VIENNA, Austria

Iran opens alleged testing site to U.N.

Iran has agreed to give U.N. inspectors access to a huge military complex that the United States alleges is linked to a secret nuclear weapons program, the head of the International Atomic Energy Agency said yesterday.

IAEA Director General Mohamed ElBaradei told The Associated Press he expected his experts to visit the Parchin site “within days or weeks.”

The U.N. nuclear watchdog agency has been pressing Tehran for months to be allowed to inspect the Parchin military site, used by the Iranians to research, develop and produce ammunition, missiles and high explosives.
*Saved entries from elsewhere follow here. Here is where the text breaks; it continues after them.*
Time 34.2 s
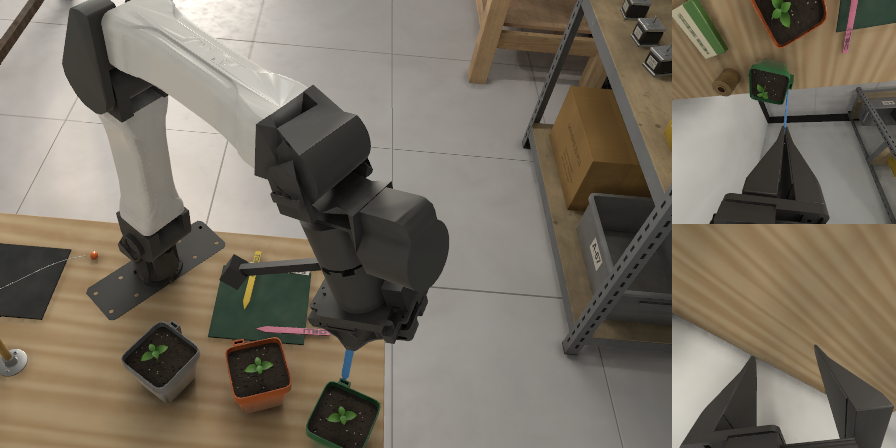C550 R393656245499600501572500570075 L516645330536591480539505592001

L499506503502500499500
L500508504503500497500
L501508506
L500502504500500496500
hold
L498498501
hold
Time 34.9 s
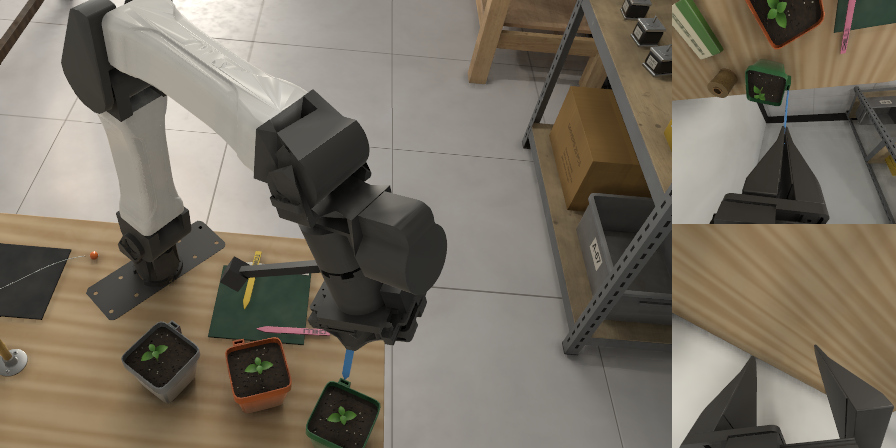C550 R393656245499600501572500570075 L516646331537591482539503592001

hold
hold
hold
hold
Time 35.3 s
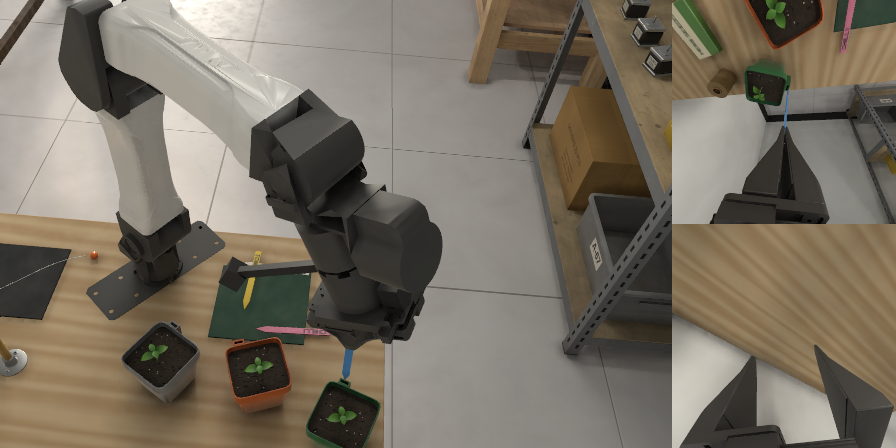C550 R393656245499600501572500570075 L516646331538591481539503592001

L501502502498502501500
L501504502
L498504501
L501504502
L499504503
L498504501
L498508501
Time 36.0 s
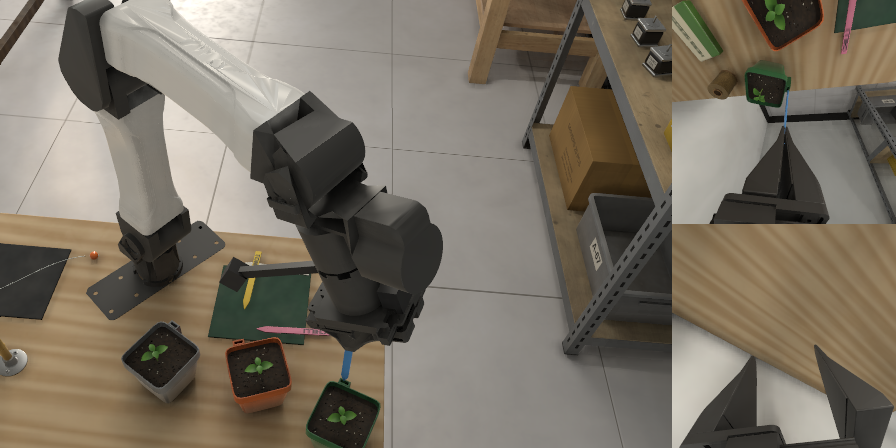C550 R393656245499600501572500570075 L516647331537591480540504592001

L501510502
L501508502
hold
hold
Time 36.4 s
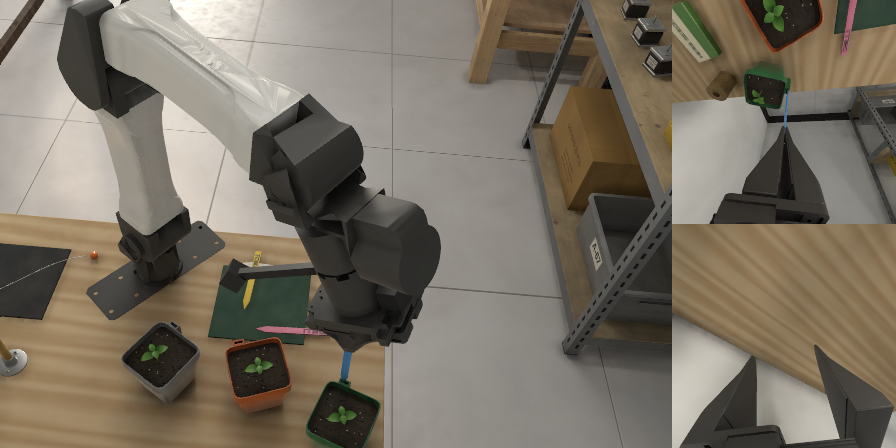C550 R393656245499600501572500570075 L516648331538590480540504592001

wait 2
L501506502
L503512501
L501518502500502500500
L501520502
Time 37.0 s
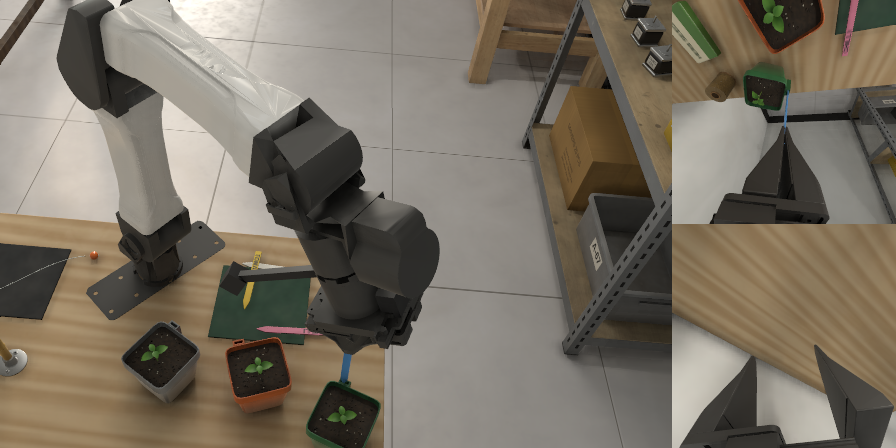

In leaks to media last year, U.S. intelligence officials said a specially secured site on the Parchin complex, 20 miles southeast of Tehran, may be used in research on nuclear arms, specifically in making high-explosive components for use in atomic weapons.



Suicide and car bombs kill 25 in Iraq

A suicide attacker blew up an explosives-laden car yesterday outside a police academy south of Baghdad during a graduation ceremony, killing 20 people. A second car bomber killed five Iraqi policemen — bringing the death toll to at least 90 so far this week in surging violence aimed at derailing this month’s elections.

Despite the mounting attacks and death toll, Iraq’s interim leader again insisted the ballot would go ahead as planned.

The bloodshed raised the death toll from insurgent attacks to more than 90 in the last four days. American and Iraqi leaders insist the vote would go forward as scheduled despite the violence aimed against holding the ballot.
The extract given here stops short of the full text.